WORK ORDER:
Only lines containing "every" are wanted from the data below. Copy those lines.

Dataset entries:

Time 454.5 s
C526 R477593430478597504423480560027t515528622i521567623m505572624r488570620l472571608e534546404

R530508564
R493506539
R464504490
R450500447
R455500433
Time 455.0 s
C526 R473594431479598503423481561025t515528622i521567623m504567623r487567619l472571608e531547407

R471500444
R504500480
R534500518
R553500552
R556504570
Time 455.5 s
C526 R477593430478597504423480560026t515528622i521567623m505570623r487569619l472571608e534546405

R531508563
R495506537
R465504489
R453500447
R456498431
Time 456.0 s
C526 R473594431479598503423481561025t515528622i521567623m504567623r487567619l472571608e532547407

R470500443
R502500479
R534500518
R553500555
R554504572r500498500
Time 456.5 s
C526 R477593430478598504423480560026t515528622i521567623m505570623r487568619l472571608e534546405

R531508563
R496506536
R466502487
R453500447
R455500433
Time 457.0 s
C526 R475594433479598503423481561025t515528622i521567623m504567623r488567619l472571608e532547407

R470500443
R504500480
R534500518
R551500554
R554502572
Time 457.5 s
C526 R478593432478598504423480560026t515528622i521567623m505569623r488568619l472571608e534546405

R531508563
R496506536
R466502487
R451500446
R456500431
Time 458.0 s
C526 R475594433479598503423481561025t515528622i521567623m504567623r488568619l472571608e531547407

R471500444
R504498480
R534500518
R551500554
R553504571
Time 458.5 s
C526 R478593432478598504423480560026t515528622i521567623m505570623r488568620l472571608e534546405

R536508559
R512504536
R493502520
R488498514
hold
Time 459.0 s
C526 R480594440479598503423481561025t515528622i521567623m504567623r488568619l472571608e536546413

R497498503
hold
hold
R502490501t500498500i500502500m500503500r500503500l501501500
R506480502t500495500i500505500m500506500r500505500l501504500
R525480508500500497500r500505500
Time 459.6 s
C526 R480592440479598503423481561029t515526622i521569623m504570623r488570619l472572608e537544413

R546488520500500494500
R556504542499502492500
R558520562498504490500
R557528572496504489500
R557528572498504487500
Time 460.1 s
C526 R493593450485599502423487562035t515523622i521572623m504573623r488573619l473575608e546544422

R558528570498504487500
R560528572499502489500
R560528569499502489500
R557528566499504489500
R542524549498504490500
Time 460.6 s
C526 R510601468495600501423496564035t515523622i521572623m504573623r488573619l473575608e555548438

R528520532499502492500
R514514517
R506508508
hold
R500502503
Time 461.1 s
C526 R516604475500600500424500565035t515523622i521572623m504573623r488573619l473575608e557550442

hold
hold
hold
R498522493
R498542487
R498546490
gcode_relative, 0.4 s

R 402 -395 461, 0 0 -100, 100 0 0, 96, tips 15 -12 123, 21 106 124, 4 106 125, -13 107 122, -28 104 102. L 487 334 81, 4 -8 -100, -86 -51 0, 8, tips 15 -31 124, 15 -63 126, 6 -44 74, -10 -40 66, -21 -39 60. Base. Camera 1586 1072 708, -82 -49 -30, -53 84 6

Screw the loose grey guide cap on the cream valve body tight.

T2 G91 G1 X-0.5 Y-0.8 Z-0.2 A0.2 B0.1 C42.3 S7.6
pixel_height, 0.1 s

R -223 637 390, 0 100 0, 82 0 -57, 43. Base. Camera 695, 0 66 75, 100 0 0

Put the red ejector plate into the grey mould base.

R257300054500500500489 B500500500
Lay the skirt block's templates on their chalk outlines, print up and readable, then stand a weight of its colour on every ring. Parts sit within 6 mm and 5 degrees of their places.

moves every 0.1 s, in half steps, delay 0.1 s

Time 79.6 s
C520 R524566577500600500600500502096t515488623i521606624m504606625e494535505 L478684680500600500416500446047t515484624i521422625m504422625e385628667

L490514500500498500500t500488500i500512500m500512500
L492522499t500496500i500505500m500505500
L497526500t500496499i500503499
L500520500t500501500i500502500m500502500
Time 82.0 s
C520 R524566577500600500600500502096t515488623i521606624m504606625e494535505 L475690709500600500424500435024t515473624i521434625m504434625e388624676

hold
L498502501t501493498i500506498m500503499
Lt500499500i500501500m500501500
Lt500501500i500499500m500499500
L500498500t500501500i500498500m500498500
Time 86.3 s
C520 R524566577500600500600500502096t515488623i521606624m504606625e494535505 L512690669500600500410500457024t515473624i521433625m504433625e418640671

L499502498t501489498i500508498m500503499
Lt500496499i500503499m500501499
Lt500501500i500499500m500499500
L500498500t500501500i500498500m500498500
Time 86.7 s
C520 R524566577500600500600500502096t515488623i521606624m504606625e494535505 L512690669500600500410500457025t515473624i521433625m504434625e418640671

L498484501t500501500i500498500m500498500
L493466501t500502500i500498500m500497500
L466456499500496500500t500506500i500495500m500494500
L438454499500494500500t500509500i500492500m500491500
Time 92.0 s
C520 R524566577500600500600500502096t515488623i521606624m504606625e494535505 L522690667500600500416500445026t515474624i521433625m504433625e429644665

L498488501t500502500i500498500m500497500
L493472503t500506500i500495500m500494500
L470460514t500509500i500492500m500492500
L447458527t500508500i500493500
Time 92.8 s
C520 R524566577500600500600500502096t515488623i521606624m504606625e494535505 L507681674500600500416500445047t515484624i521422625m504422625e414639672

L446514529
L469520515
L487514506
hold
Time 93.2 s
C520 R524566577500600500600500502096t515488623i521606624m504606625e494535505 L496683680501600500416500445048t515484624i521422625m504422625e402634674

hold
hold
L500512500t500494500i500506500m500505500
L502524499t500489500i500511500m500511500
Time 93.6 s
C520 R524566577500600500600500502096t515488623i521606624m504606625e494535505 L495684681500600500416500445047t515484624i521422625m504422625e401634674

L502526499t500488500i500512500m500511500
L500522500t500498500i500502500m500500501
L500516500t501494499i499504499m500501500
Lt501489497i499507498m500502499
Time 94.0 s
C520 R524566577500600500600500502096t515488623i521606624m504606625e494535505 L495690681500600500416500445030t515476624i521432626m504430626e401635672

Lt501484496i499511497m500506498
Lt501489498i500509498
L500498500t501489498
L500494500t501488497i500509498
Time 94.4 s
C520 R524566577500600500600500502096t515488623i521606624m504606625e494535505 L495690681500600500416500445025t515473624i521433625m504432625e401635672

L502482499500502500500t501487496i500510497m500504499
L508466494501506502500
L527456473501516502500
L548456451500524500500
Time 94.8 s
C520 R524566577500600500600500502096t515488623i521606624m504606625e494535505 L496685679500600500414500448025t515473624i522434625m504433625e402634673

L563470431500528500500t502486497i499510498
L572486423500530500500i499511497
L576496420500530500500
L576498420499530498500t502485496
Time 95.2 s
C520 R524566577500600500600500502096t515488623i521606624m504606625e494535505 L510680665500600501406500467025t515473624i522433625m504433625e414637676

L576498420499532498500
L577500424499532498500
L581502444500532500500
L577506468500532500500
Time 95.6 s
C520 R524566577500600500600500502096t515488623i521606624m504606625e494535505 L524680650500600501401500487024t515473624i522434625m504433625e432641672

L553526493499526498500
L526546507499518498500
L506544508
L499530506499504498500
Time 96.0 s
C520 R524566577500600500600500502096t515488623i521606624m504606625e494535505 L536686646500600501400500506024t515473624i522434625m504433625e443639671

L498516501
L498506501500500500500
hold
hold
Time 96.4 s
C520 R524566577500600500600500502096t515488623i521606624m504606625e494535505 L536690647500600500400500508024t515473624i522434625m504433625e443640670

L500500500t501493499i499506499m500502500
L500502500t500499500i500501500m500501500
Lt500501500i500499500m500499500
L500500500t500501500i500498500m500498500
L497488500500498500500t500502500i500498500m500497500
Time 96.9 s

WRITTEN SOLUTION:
Lay the skirt block's templates on their chalk outlines, print up and readable, then stand a weight of its colour on every ring. Parts sit within 6 mm and 5 degrees of their places.
moves every 0.1 s, in half steps, delay 0.1 s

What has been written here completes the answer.